La dignidad humana
CUANDO HACE tres años cayó el muro de Berlín, se derrumbaba el símbolo de casi medio siglo de opresión. Es justo que ayer fueran homenajeados por ello los artífices principales del final de la guerra fría: los ex presidentes Reagan y Gorbachov, y el canciller Kohl, responsable del Gobierno en el que se alcanzó la unificación. Ellos pusieron en marcha unas fuerzas que, aun cuando se ha comprobado que por sí solas son incapaces de superar los problemas que aquejan al mundo, al menos cerraron una herida de 40 años y abrieron a millones de personas las puertas de la libertad, con todo el riesgo que ello comporta.Uno de esos riesgos -inesperado entonces- es precisamente lo que justificó el pasado domingo la enorme manifestación que se congregó en el Lustgarten berlinés; se trataba de hacer frente a la ola de racismo y al rebrote, ciertamente limitado, de las teorías nazis que parecen resurgir aquí y allá en territorio alemán. "La dignidad humana es intocable, y la obligación de todos los poderes del Estado es respetarla y protegerla". Así reza la Constitución germana y no existe razón alguna para dudar de la voluntad democrática y liberal de su sociedad. La república alemana de hoy no es la de Weimar de 1933, ni su pueblo es en este final de siglo -pese a las minorías radicales de izquierda que ensombrecieron el acto con sus agresiones o a -los energúmenos que justificaron su convocatoria- la nación indiferente de entonces, como recordó el presidente Weizsäcker: "El fracaso de la primera república alemana no fue porque hubiera demasiados nazis en sus comienzos, sino porque hubo demasiado pocos demócratas durante demasiado tiempo".
Dicho todo esto, es inevitable extraer algunas duras lecciones de cuanto viene sucediendo en ese país. Cuando, hace. dos años, ambas Alemanias volvían a unirse, asistíamos a la aparente superación de todas las enemistades y desigualdades que habían marcado una época. A los ciudadanos de Alemania del Este se les prometía un futuro sin miseria ni sufrimiento. Mientras tanto, a los ciudadanos del Oeste se les aseguraba que, a pesar de que sobre ellos recaería el esfuerzo económico de la unidad, nada reduciría o afectaría a su prosperidad. La insatisfacción producida por las tremendas dificultades económicas en el Este es hoy generalizada, y en el Oeste, la riqueza alemana parece estar comprometida; la economía, en recesión, y la cuenta de la unificación (unos 10 billones de pesetas anuales) resulta cada vez más onerosa.
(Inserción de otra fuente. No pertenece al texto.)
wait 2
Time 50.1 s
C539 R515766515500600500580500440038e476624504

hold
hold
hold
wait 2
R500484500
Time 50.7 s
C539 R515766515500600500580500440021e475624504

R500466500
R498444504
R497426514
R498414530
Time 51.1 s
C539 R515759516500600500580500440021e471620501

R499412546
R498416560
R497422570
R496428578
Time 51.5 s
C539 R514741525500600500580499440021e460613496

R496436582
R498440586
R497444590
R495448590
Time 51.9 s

En la última campaña electoral, el canciller Kohl prometió que si era reelegido no subiría los impuestos para hacer frente a los costes de la unión. Ganó en las urnas y subió los impuestos. Ahora, la situación es insostenible y se hace preciso tomar nuevas medidas fiscales que repercutirán en la ciudadanía.
De la misma forma, la apertura de las fronteras del Este y la incomparablemente superior prosperidad del Oeste estimularon una oleada de inmigrantes políticos o económicos que alcanza hoy proporciones desestabilizadoras (se calcula en torno al medio millón los inmigrantes que habrán llegado a lo largo de 1992). Enfrentado con tal problema, el Gobierno de Kohl quiere reformar el derecho de asilo consagrado en la Constitución para restringirlo a proporciones más manejables.
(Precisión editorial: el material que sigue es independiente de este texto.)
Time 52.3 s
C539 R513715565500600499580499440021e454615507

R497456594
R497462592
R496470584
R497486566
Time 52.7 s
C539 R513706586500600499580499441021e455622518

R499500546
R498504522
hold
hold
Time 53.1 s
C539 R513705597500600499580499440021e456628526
En las poblaciones deprimidas del Este coexiste un alto nivel de desempleo con un elevado flujo de inmigrantes, y ambos, unidos a la violencia posindustrial de jóvenes xenófobos de cultura racista, crean las actuales dificultades. Los socialdemócratas, por su parte, deberán resolver definitivamente su postura ante la posible reforma constitucional en el Congreso que celebrarán los próximos 16 y 17 de noviembre. El problema es optar entre el pragmatismo electoral y, por tanto, restringir en mayor o menor medida las actuales facilidades a los que se acogen al derecho de asilo o mantener el espíritu magnánimo y tolerante que se refleja en la Carta Magna. Un dilema al que se enfrentan desunidos los dirigentes del SPD.
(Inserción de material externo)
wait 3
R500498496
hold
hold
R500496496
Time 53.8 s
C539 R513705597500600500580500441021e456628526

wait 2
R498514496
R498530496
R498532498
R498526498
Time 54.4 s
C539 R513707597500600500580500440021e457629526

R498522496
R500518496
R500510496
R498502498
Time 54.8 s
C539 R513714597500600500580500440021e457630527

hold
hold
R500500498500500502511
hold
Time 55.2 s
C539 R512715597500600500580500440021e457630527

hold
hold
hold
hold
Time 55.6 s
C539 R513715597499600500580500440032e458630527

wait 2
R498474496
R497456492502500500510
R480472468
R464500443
Helmut Kohl pecó hace dos años de falta de honradez política: no quiso arriesgarse a las consecuencias electorales de explicar los efectos económicos de la unidad, su precio, la inevitabilidad de las subidas de impuestos, la reducción del ritmo de crecimiento y el anuncio de la depresión. No quiso arriesgarse, como lo hicieron sus adversarios de la socialdemocracia, a advertir de las dificultades que se avecinaban. Ahora el canciller empieza a pagar el precio de su disimulo. Los insultos que lanzaron a los políticos en la manifestación de Berlín, las acusaciones de hipocresía, están, lamentablemente, bien fundadas. No es nada probable que los alemanes vayan a permitir la vuelta al pasado, pero sobre el canciller Kohl van a caer las iras populares por su gestión.